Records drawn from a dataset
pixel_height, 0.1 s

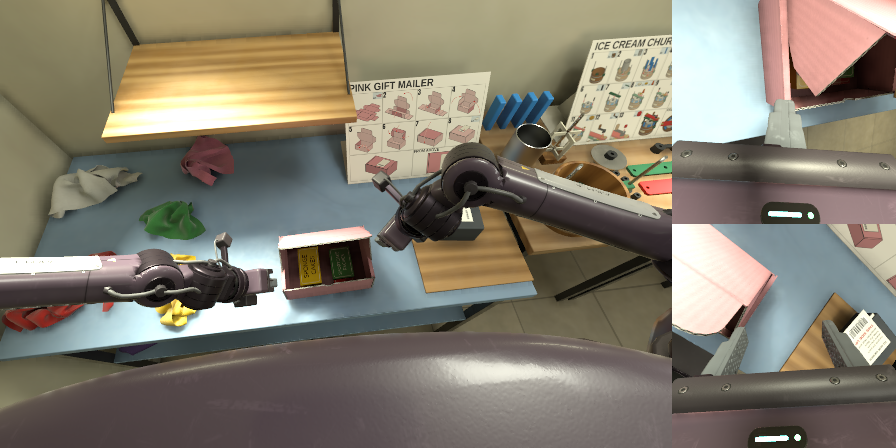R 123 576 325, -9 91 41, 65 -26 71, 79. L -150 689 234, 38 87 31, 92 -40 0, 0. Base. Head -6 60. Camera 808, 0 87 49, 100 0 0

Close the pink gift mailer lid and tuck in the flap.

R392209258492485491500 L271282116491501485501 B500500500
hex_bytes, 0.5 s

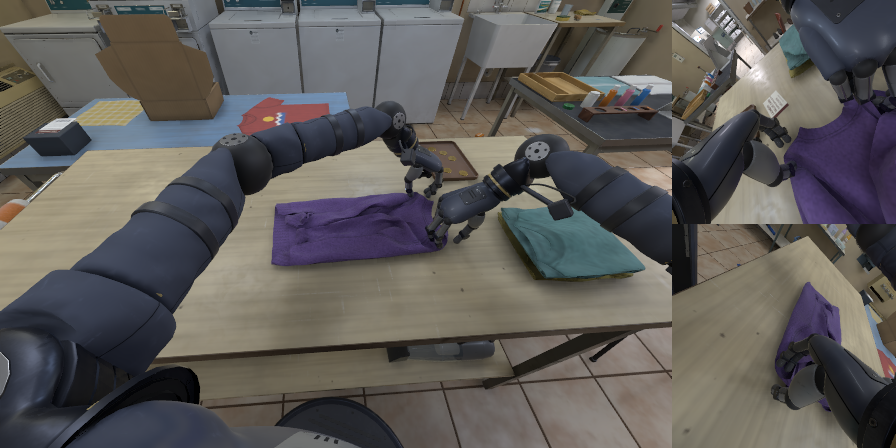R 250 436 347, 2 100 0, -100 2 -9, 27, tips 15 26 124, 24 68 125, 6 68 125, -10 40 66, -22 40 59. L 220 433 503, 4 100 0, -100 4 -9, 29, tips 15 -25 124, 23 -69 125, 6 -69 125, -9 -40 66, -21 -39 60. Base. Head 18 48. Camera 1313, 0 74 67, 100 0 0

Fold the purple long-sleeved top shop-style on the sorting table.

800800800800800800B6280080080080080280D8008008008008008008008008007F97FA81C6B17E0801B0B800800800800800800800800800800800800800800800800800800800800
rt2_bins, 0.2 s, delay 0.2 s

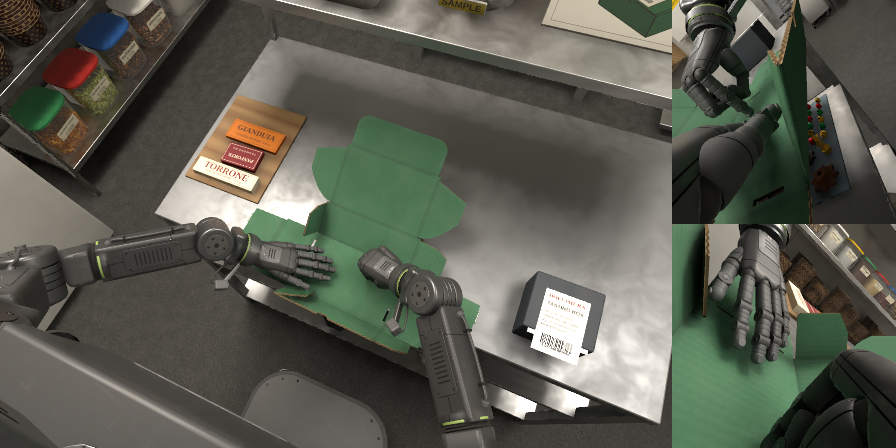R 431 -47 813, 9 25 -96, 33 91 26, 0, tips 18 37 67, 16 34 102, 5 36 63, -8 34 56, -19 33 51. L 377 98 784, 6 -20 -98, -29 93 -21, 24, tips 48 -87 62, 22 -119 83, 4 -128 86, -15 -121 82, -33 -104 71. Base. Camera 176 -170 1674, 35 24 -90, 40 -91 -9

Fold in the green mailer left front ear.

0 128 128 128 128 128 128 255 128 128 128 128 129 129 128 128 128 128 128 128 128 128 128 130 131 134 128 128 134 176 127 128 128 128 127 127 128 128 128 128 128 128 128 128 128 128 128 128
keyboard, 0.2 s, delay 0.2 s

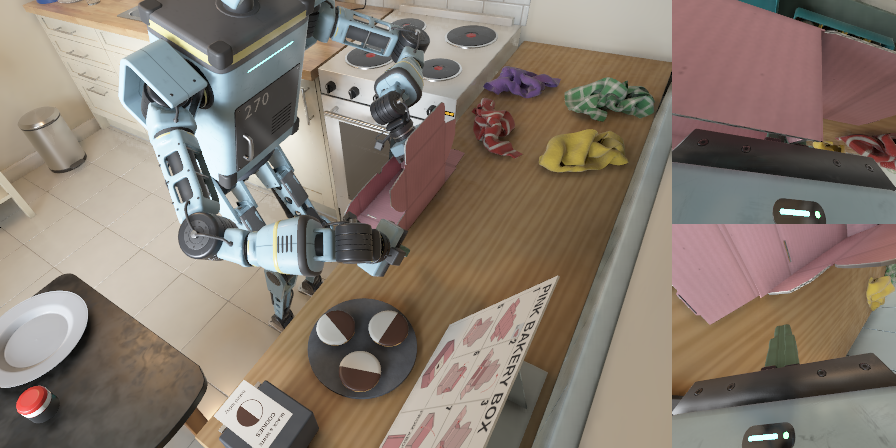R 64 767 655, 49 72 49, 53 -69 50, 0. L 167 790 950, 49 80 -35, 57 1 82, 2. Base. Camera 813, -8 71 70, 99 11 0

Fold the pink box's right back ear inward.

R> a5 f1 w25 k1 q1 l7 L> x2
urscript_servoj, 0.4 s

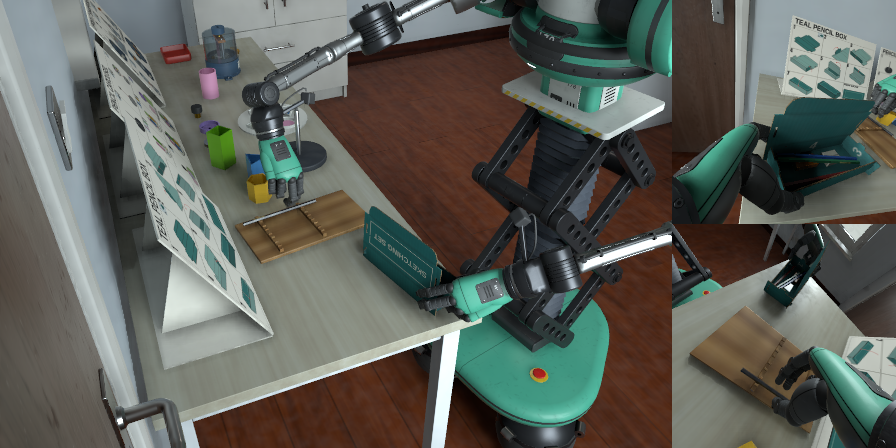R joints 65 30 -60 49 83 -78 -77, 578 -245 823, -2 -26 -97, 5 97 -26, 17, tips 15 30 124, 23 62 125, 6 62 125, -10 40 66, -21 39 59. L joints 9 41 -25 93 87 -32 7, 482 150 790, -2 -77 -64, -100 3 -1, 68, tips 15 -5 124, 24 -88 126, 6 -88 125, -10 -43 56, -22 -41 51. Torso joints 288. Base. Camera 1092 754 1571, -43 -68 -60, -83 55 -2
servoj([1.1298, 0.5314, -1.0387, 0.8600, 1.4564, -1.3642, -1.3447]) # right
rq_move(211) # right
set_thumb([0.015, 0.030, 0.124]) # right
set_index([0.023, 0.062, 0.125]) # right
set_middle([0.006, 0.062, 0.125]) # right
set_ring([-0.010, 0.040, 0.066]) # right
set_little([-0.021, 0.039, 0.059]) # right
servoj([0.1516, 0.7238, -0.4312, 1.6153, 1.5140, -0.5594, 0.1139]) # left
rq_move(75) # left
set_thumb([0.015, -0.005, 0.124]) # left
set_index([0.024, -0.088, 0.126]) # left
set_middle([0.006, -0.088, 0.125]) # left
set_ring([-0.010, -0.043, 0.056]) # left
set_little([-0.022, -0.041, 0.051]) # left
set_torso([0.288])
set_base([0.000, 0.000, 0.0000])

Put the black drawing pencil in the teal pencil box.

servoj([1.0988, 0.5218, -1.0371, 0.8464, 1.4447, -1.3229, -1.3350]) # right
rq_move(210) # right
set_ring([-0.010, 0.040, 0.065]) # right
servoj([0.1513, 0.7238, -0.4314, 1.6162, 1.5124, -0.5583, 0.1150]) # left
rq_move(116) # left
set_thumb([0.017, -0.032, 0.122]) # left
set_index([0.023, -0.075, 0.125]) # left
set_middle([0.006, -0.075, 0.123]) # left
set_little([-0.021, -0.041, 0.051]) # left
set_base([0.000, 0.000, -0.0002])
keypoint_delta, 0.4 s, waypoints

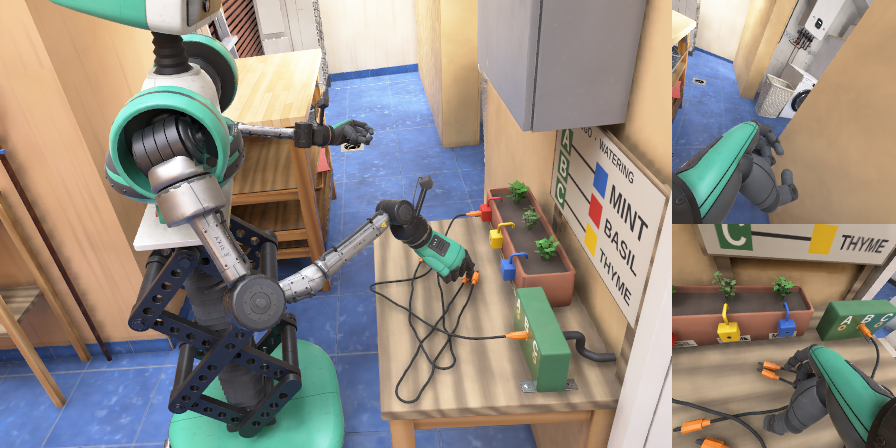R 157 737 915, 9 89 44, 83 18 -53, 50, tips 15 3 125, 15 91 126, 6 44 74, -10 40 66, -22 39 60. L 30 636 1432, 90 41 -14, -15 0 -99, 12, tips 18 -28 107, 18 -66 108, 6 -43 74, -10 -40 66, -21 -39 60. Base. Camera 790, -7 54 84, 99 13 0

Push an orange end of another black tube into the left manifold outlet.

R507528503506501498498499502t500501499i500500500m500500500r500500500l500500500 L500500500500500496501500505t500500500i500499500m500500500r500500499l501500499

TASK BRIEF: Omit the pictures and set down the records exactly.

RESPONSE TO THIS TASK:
pixel_height, 0.1 s

R 123 576 325, -9 91 41, 65 -26 71, 79. L -150 689 234, 38 87 31, 92 -40 0, 0. Base. Head -6 60. Camera 808, 0 87 49, 100 0 0

Close the pink gift mailer lid and tuck in the flap.

R392209258492485491500 L271282116491501485501 B500500500
hex_bytes, 0.5 s

R 250 436 347, 2 100 0, -100 2 -9, 27, tips 15 26 124, 24 68 125, 6 68 125, -10 40 66, -22 40 59. L 220 433 503, 4 100 0, -100 4 -9, 29, tips 15 -25 124, 23 -69 125, 6 -69 125, -9 -40 66, -21 -39 60. Base. Head 18 48. Camera 1313, 0 74 67, 100 0 0

Fold the purple long-sleeved top shop-style on the sorting table.

800800800800800800B6280080080080080280D8008008008008008008008008007F97FA81C6B17E0801B0B800800800800800800800800800800800800800800800800800800800800
rt2_bins, 0.2 s, delay 0.2 s

R 431 -47 813, 9 25 -96, 33 91 26, 0, tips 18 37 67, 16 34 102, 5 36 63, -8 34 56, -19 33 51. L 377 98 784, 6 -20 -98, -29 93 -21, 24, tips 48 -87 62, 22 -119 83, 4 -128 86, -15 -121 82, -33 -104 71. Base. Camera 176 -170 1674, 35 24 -90, 40 -91 -9

Fold in the green mailer left front ear.

0 128 128 128 128 128 128 255 128 128 128 128 129 129 128 128 128 128 128 128 128 128 128 130 131 134 128 128 134 176 127 128 128 128 127 127 128 128 128 128 128 128 128 128 128 128 128 128
keyboard, 0.2 s, delay 0.2 s

R 64 767 655, 49 72 49, 53 -69 50, 0. L 167 790 950, 49 80 -35, 57 1 82, 2. Base. Camera 813, -8 71 70, 99 11 0

Fold the pink box's right back ear inward.

R> a5 f1 w25 k1 q1 l7 L> x2
urscript_servoj, 0.4 s

R joints 65 30 -60 49 83 -78 -77, 578 -245 823, -2 -26 -97, 5 97 -26, 17, tips 15 30 124, 23 62 125, 6 62 125, -10 40 66, -21 39 59. L joints 9 41 -25 93 87 -32 7, 482 150 790, -2 -77 -64, -100 3 -1, 68, tips 15 -5 124, 24 -88 126, 6 -88 125, -10 -43 56, -22 -41 51. Torso joints 288. Base. Camera 1092 754 1571, -43 -68 -60, -83 55 -2
servoj([1.1298, 0.5314, -1.0387, 0.8600, 1.4564, -1.3642, -1.3447]) # right
rq_move(211) # right
set_thumb([0.015, 0.030, 0.124]) # right
set_index([0.023, 0.062, 0.125]) # right
set_middle([0.006, 0.062, 0.125]) # right
set_ring([-0.010, 0.040, 0.066]) # right
set_little([-0.021, 0.039, 0.059]) # right
servoj([0.1516, 0.7238, -0.4312, 1.6153, 1.5140, -0.5594, 0.1139]) # left
rq_move(75) # left
set_thumb([0.015, -0.005, 0.124]) # left
set_index([0.024, -0.088, 0.126]) # left
set_middle([0.006, -0.088, 0.125]) # left
set_ring([-0.010, -0.043, 0.056]) # left
set_little([-0.022, -0.041, 0.051]) # left
set_torso([0.288])
set_base([0.000, 0.000, 0.0000])

Put the black drawing pencil in the teal pencil box.

servoj([1.0988, 0.5218, -1.0371, 0.8464, 1.4447, -1.3229, -1.3350]) # right
rq_move(210) # right
set_ring([-0.010, 0.040, 0.065]) # right
servoj([0.1513, 0.7238, -0.4314, 1.6162, 1.5124, -0.5583, 0.1150]) # left
rq_move(116) # left
set_thumb([0.017, -0.032, 0.122]) # left
set_index([0.023, -0.075, 0.125]) # left
set_middle([0.006, -0.075, 0.123]) # left
set_little([-0.021, -0.041, 0.051]) # left
set_base([0.000, 0.000, -0.0002])
keypoint_delta, 0.4 s, waypoints

R 157 737 915, 9 89 44, 83 18 -53, 50, tips 15 3 125, 15 91 126, 6 44 74, -10 40 66, -22 39 60. L 30 636 1432, 90 41 -14, -15 0 -99, 12, tips 18 -28 107, 18 -66 108, 6 -43 74, -10 -40 66, -21 -39 60. Base. Camera 790, -7 54 84, 99 13 0

Push an orange end of another black tube into the left manifold outlet.

R507528503506501498498499502t500501499i500500500m500500500r500500500l500500500 L500500500500500496501500505t500500500i500499500m500500500r500500499l501500499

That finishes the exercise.